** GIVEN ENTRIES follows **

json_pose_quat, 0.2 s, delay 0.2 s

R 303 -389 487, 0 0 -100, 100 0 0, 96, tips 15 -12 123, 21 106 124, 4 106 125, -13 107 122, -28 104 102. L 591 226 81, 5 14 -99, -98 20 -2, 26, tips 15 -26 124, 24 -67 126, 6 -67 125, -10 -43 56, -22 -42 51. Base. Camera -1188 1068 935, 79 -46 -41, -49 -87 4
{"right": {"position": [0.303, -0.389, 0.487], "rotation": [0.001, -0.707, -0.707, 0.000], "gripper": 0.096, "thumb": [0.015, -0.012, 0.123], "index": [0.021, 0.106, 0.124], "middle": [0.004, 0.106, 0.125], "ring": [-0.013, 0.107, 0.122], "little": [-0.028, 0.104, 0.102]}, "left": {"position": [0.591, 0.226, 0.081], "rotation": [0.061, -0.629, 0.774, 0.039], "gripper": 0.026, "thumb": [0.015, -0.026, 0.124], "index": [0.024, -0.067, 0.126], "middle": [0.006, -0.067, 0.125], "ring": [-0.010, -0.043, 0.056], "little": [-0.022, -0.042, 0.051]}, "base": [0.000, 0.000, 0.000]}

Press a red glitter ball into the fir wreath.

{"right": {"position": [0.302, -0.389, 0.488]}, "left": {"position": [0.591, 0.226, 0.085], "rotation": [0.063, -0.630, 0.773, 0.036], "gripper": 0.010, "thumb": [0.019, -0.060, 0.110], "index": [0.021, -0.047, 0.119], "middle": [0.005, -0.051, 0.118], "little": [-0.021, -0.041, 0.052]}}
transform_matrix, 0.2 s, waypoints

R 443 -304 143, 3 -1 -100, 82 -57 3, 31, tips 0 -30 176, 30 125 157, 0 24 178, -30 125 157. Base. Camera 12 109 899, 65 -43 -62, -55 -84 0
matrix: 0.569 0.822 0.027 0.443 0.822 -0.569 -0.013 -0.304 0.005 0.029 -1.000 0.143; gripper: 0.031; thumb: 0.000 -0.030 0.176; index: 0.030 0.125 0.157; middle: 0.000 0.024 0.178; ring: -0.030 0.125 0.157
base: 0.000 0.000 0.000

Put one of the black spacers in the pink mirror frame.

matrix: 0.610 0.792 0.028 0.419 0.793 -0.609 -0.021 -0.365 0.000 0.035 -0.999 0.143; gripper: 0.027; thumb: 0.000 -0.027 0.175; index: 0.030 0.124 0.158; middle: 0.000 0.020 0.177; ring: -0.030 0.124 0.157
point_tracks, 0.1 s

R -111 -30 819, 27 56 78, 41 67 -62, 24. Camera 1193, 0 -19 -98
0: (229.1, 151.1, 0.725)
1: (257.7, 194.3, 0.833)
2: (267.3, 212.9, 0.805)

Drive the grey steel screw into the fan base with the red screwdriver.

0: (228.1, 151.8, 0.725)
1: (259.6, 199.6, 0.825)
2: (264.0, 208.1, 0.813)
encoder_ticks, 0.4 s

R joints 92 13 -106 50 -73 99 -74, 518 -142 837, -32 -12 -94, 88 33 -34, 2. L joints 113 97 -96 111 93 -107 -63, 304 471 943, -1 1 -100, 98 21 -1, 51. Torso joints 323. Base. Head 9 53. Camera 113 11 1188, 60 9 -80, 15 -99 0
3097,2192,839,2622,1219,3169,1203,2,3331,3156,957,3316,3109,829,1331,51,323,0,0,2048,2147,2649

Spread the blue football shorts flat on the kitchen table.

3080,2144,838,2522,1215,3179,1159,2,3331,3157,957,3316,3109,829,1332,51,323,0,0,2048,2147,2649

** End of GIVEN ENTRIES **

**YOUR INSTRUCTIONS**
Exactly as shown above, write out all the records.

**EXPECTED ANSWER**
json_pose_quat, 0.2 s, delay 0.2 s

R 303 -389 487, 0 0 -100, 100 0 0, 96, tips 15 -12 123, 21 106 124, 4 106 125, -13 107 122, -28 104 102. L 591 226 81, 5 14 -99, -98 20 -2, 26, tips 15 -26 124, 24 -67 126, 6 -67 125, -10 -43 56, -22 -42 51. Base. Camera -1188 1068 935, 79 -46 -41, -49 -87 4
{"right": {"position": [0.303, -0.389, 0.487], "rotation": [0.001, -0.707, -0.707, 0.000], "gripper": 0.096, "thumb": [0.015, -0.012, 0.123], "index": [0.021, 0.106, 0.124], "middle": [0.004, 0.106, 0.125], "ring": [-0.013, 0.107, 0.122], "little": [-0.028, 0.104, 0.102]}, "left": {"position": [0.591, 0.226, 0.081], "rotation": [0.061, -0.629, 0.774, 0.039], "gripper": 0.026, "thumb": [0.015, -0.026, 0.124], "index": [0.024, -0.067, 0.126], "middle": [0.006, -0.067, 0.125], "ring": [-0.010, -0.043, 0.056], "little": [-0.022, -0.042, 0.051]}, "base": [0.000, 0.000, 0.000]}

Press a red glitter ball into the fir wreath.

{"right": {"position": [0.302, -0.389, 0.488]}, "left": {"position": [0.591, 0.226, 0.085], "rotation": [0.063, -0.630, 0.773, 0.036], "gripper": 0.010, "thumb": [0.019, -0.060, 0.110], "index": [0.021, -0.047, 0.119], "middle": [0.005, -0.051, 0.118], "little": [-0.021, -0.041, 0.052]}}
transform_matrix, 0.2 s, waypoints

R 443 -304 143, 3 -1 -100, 82 -57 3, 31, tips 0 -30 176, 30 125 157, 0 24 178, -30 125 157. Base. Camera 12 109 899, 65 -43 -62, -55 -84 0
matrix: 0.569 0.822 0.027 0.443 0.822 -0.569 -0.013 -0.304 0.005 0.029 -1.000 0.143; gripper: 0.031; thumb: 0.000 -0.030 0.176; index: 0.030 0.125 0.157; middle: 0.000 0.024 0.178; ring: -0.030 0.125 0.157
base: 0.000 0.000 0.000

Put one of the black spacers in the pink mirror frame.

matrix: 0.610 0.792 0.028 0.419 0.793 -0.609 -0.021 -0.365 0.000 0.035 -0.999 0.143; gripper: 0.027; thumb: 0.000 -0.027 0.175; index: 0.030 0.124 0.158; middle: 0.000 0.020 0.177; ring: -0.030 0.124 0.157
point_tracks, 0.1 s

R -111 -30 819, 27 56 78, 41 67 -62, 24. Camera 1193, 0 -19 -98
0: (229.1, 151.1, 0.725)
1: (257.7, 194.3, 0.833)
2: (267.3, 212.9, 0.805)

Drive the grey steel screw into the fan base with the red screwdriver.

0: (228.1, 151.8, 0.725)
1: (259.6, 199.6, 0.825)
2: (264.0, 208.1, 0.813)
encoder_ticks, 0.4 s

R joints 92 13 -106 50 -73 99 -74, 518 -142 837, -32 -12 -94, 88 33 -34, 2. L joints 113 97 -96 111 93 -107 -63, 304 471 943, -1 1 -100, 98 21 -1, 51. Torso joints 323. Base. Head 9 53. Camera 113 11 1188, 60 9 -80, 15 -99 0
3097,2192,839,2622,1219,3169,1203,2,3331,3156,957,3316,3109,829,1331,51,323,0,0,2048,2147,2649

Spread the blue football shorts flat on the kitchen table.

3080,2144,838,2522,1215,3179,1159,2,3331,3157,957,3316,3109,829,1332,51,323,0,0,2048,2147,2649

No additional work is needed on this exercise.